He didn't write a professional word until he was 40. Jerry Saltz  turned to driving a truck after a failed career as an artist (his CB handle was the Jewish Cowboy). When he turned to writing, Saltz did it with a vengeance. In 2018, he received the Pulitzer Prize for criticism.
Saltz's new book, "Art is Life," is a showcase of why he received that prize, a compilation of columns written over the past 22 years, a perfect (and accidental) reflection of the 21st century.
It's a collection where Saltz calls Robert Rauschenberg the American Picasso, that Philip Guston reinvented the sublime and recalls Beauford Delaney, a great black artist in his day who's now all but forgotten.
As one of fewer than a dozen paid art critics (Saltz's own calculation) left in the U.S. in the era that's seen the dramatic decline of print, Saltz is senior art critic for New York magazine. He covers the ever-changing New York art scene with flair and abandon.

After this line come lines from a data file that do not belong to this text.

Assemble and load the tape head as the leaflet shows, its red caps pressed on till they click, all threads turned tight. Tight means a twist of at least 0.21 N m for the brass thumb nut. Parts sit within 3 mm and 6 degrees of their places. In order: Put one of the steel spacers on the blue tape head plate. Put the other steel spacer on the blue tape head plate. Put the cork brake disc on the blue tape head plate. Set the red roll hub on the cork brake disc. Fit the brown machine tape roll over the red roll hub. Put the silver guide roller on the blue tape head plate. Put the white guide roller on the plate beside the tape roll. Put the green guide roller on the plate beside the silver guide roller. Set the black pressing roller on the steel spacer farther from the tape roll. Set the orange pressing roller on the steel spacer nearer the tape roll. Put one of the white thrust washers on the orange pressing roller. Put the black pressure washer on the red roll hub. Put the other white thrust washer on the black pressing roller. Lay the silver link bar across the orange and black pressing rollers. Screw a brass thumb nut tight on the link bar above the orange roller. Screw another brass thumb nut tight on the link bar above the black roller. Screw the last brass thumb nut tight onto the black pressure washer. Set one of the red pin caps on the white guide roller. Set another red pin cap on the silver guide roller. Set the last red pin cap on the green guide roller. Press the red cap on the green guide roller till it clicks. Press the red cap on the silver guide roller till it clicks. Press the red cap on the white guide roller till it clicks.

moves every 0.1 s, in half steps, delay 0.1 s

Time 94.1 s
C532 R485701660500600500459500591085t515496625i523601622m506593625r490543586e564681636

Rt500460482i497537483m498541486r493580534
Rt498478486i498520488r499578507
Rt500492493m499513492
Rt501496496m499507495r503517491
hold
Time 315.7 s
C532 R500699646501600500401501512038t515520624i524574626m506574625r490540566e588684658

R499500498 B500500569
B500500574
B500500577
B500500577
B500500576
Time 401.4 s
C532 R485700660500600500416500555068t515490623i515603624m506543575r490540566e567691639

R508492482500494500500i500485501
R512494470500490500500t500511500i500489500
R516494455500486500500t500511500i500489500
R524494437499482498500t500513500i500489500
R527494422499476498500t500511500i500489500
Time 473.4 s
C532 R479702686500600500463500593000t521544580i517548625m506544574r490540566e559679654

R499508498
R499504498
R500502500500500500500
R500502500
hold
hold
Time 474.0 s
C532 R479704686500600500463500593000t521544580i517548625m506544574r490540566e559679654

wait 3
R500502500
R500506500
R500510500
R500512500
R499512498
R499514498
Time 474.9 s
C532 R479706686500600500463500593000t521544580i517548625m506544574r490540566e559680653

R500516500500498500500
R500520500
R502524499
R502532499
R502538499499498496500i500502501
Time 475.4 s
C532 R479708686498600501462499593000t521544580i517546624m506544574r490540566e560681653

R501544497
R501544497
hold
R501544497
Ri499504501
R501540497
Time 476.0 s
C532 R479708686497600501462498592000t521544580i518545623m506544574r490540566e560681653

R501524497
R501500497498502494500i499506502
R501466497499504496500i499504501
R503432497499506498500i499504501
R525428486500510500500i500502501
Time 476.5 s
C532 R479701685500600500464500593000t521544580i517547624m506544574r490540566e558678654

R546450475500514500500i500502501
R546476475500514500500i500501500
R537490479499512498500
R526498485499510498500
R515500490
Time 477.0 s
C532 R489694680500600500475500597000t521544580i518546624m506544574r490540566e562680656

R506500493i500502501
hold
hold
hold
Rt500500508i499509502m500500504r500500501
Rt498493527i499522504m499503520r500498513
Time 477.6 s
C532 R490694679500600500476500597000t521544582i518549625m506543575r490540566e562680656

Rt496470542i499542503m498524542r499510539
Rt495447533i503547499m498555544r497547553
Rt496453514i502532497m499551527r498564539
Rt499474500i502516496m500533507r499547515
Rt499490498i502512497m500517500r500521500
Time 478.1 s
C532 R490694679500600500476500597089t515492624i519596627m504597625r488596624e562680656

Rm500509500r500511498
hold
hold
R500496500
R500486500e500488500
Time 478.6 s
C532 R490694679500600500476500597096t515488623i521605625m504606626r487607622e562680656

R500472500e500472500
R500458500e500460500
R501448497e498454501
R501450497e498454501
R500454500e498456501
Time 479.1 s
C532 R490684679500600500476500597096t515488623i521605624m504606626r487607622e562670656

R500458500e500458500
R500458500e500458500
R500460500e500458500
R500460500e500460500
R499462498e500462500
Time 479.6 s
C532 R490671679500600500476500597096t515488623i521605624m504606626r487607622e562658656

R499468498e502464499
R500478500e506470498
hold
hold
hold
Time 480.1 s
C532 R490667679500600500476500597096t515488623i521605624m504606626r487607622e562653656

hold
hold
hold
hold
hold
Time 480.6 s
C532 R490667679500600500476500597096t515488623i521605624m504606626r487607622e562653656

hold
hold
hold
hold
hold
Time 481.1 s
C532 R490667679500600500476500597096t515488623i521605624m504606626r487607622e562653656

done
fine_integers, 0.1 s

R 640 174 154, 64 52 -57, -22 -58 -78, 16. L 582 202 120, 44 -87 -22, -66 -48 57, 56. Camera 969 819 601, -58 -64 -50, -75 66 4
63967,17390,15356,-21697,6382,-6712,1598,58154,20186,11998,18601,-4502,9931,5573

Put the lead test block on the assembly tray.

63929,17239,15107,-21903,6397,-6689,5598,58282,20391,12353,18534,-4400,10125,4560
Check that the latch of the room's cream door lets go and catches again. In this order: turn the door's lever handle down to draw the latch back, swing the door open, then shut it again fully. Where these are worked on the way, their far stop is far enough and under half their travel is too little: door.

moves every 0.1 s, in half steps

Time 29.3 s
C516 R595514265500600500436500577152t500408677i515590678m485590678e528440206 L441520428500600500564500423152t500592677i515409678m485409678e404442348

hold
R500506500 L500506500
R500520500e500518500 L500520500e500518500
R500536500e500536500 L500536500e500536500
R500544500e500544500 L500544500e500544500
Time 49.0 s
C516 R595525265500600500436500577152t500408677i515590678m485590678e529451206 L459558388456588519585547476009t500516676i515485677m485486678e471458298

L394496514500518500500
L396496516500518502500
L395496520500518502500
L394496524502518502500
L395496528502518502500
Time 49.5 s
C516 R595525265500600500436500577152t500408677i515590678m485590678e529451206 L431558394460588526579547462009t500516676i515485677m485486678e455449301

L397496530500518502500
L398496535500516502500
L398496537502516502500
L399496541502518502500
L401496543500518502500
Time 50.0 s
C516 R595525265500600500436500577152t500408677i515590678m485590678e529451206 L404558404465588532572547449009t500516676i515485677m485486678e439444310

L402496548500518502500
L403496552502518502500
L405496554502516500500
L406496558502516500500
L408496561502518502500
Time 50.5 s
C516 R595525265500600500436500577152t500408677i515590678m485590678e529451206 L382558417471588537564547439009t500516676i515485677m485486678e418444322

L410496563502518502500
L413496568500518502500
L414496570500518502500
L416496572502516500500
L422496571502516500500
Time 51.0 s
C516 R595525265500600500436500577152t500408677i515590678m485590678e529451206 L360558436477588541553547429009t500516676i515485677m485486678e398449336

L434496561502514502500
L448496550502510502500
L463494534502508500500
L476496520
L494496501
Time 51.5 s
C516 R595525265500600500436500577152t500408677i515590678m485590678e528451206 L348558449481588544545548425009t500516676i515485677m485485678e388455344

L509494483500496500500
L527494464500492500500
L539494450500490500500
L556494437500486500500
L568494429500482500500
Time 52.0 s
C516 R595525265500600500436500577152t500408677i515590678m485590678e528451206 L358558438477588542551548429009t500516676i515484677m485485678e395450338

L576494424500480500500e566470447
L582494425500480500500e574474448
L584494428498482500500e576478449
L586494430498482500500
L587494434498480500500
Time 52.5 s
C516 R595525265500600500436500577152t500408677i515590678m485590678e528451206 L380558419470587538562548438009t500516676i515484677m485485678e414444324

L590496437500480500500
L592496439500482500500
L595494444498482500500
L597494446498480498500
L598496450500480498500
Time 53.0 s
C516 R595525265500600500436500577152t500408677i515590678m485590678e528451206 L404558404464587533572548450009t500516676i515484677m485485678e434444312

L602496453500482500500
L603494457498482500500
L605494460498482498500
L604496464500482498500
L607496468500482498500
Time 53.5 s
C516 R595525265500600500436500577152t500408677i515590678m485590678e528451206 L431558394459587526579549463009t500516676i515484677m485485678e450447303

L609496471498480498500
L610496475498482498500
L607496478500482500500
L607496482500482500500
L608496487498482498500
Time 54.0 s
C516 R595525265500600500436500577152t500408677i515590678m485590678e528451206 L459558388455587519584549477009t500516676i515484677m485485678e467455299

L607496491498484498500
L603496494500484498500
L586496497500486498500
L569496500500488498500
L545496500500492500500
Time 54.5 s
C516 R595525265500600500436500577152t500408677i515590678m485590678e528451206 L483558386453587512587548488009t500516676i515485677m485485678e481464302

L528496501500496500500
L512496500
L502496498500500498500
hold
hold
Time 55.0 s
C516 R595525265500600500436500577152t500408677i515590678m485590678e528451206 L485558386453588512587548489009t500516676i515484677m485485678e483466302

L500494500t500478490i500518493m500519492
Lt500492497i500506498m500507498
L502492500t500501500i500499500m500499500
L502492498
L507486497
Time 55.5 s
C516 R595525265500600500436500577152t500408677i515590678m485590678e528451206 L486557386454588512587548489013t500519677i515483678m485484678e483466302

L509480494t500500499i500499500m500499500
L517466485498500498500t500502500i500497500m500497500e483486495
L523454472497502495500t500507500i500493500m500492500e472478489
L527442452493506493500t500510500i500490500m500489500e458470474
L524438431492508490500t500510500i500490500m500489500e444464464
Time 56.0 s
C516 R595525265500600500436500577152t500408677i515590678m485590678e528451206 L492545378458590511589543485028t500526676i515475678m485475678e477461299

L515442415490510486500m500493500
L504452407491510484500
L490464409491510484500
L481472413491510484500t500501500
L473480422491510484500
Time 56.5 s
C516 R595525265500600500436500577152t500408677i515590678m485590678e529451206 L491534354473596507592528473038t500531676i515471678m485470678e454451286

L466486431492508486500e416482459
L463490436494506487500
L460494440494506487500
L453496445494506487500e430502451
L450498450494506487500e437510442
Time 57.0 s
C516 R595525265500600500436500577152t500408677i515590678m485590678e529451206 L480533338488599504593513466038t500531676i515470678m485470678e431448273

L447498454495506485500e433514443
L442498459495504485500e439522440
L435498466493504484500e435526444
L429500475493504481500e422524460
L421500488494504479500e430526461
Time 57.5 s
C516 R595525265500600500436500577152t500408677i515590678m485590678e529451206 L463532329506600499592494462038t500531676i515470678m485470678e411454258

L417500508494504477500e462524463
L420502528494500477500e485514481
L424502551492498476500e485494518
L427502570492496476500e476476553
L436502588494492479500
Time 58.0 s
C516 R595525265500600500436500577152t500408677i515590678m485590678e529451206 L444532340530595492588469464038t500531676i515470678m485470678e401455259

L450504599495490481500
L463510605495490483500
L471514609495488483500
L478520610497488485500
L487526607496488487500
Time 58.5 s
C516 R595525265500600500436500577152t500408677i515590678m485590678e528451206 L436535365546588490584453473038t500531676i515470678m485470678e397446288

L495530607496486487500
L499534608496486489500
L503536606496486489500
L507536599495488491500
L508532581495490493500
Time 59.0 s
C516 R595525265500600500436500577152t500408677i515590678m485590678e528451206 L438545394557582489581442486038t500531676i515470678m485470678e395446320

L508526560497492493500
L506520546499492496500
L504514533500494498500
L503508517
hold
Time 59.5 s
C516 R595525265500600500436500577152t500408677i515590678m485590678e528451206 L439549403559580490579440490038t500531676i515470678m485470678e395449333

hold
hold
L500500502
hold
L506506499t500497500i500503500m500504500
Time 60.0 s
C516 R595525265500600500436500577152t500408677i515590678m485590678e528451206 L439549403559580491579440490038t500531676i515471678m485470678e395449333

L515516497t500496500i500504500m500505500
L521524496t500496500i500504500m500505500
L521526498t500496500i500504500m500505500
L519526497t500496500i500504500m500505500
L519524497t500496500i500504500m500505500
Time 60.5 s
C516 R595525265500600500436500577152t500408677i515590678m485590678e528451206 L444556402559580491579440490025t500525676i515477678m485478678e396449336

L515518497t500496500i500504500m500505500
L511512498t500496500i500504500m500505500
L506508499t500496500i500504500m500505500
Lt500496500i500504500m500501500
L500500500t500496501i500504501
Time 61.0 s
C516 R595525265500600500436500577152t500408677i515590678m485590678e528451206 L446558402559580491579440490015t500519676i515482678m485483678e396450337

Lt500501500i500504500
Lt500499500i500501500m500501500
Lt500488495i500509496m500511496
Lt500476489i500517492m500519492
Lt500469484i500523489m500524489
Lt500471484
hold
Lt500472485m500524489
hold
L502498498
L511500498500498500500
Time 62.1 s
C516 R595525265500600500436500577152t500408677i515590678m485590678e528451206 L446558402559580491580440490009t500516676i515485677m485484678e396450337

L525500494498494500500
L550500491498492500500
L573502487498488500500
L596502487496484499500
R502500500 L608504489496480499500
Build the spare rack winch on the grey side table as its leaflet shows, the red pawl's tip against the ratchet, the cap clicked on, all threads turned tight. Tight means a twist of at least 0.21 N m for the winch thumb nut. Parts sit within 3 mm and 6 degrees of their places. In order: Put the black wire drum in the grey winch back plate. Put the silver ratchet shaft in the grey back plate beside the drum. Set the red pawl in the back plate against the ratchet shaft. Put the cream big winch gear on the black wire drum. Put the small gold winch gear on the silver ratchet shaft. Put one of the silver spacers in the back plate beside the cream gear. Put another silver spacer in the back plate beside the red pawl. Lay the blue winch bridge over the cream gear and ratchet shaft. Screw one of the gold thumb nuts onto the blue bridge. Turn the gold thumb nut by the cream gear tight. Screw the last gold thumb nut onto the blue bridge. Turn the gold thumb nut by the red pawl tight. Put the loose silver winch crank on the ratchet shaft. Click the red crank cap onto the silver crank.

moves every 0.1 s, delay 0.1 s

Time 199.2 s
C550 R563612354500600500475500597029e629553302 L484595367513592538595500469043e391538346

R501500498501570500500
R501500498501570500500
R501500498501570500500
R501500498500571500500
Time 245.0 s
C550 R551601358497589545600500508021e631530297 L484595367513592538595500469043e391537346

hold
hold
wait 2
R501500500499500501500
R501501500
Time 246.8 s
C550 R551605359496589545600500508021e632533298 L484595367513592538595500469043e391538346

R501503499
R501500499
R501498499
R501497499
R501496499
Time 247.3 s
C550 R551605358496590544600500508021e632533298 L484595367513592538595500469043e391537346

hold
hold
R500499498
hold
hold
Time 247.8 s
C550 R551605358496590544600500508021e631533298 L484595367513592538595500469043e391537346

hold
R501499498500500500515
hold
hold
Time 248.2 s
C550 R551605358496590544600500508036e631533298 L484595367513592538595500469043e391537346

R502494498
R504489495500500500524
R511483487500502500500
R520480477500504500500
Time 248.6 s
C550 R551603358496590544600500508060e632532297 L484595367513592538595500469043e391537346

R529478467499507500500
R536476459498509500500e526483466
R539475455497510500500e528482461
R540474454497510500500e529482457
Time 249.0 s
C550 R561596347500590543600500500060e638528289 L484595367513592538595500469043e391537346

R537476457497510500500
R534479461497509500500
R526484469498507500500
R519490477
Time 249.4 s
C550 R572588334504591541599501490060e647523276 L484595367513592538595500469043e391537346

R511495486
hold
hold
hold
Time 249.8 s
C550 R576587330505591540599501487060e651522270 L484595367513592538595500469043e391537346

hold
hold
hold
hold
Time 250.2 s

But, as he told Steve Tarter, he's a creature of the Midwest, growing up in suburban Chicago. In his book, Saltz relates being a teen drawn to the protests during the tumultuous 1968 Democratic National Convention held in Chicago. When folks saw Chicago police clubbing white kids rather than people of color that's when "my right-wing stepmother and all her friends turned against the war," he wrote.
Art is like a movie, Saltz told Tarter. "There's no right way to look at a movie or art. There's no way to prove that Leonardo Da Vinci is better than the calendar art you have in your house," he said.
"The story that art is telling you (is something ) you already know," said Saltz.